Mortgage rates dropped this week, with the average rate on the benchmark 30-year fixed mortgage rate sliding to 4.11%, according to Bankrate.com’s weekly national survey. The average 30-year fixed mortgage has an average of 0.40 discount and origination points.
The average 15-year fixed mortgage rate fell to 3.32% and the jumbo 30-year fixed mortgage fell to 4.63%. Adjustable mortgage rates were also down, with the average 5-year ARM slipping to 3.03% and the 10-year rate moving to 3.55%.
Mortgage rates dropped sharply, spurred by a disappointing report on job growth for the month of March.
News that the U.S. economy added just 120,000 jobs renewed fears that the economic recovery may not be sustained.
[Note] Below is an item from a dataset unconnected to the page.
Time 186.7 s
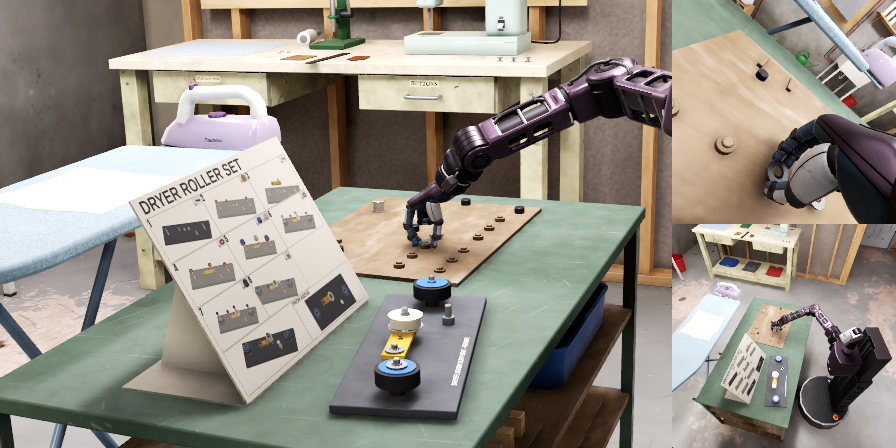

Add to that the ongoing European debt issues and forecasts for slower growth in corporate earnings, and you have the recipe for lower mortgage rates. Mortgage rates are closely related to yields on long-term government bonds.
The last time mortgage rates were above 6% was Nov. 2008. At the time, the average 30-year fixed rate was 6.33%, meaning a $200,000 loan would have carried a monthly payment of $1,241.86. With the average rate now 4.11%, the monthly payment for the same size loan would be $967.56, a difference of $247 per month for anyone refinancing now.